Smithtown has come up with an unusual strategy to deal with its difficulties in developing its downtowns: buying existing sewer capacity rights from a local nonprofit.

Because of limited sewer capacity, the town's three downtown areas have had trouble expanding or adding "wet" businesses, such as restaurants, that require sewers. However, the county allows transfers of unused sewer capacity of undeveloped properties, said town planner Frank DeRubeis, as long as the seller "sterilizes" the property so it cannot be developed later.

Supervisor Patrick Vecchio and Smithtown Historical Society trustee Anthony Tanzi recently came up with the idea of the town buying the sewer credits for 5.6 acres of land the society owns behind its buildings on Middle Country Road, just east of Route 111. Vecchio said the purchase in the end would not cost the taxpayers and would loosen up some sewer capacity.

"The town would buy the credits, hold them, and when an entity such as a developer wishes to expand, they can purchase the credit from the town," Vecchio said.

If approved by the town board, Smithtown would sell the credits at cost to a developer for workplace housing and revitalization of the town's three downtown areas - Smithtown, Kings Park and St.
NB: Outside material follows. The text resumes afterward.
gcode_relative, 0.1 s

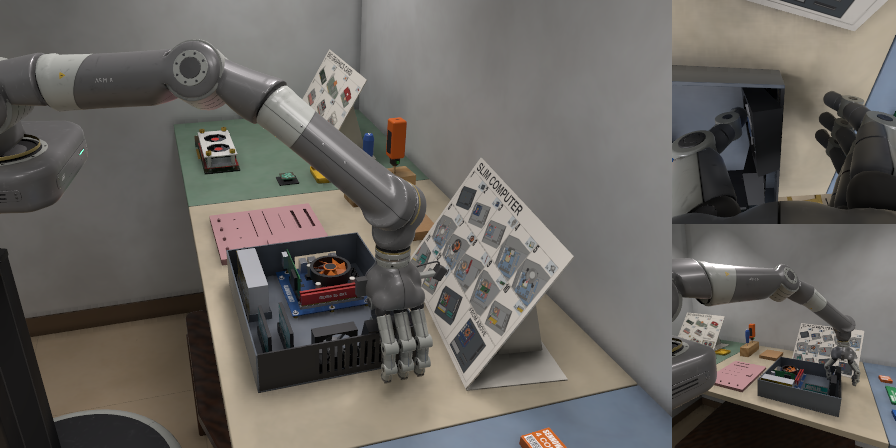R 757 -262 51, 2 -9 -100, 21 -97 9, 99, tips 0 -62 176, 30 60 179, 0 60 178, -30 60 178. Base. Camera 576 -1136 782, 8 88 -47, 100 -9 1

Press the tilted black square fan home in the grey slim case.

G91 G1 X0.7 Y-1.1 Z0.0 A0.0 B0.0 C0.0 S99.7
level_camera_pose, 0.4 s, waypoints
James, said Vecchio. The cost would be about $75,000 to $80,000 for each of the property's 11 credits, but the land would need to be appraised for an exact price. Vecchio said the town would most likely make payments to the organization over three years.

The sale of the credit rights would bring extra money to the coffers of the historical society, and keep the pristine land from ever being developed. "If the deal goes through, the town ultimately has a say on how to remediate the main streets," said town historian Brad Harris. "It's a win-win for the public and the taxpayers, and for merchants on Main Street."

Suffolk Legis. Presiding Officer William Lindsay (D-Holbrook) has proposed expanding the existing law allowing transfers only for workforce housing to include projects that would "foster smart growth in downtown areas."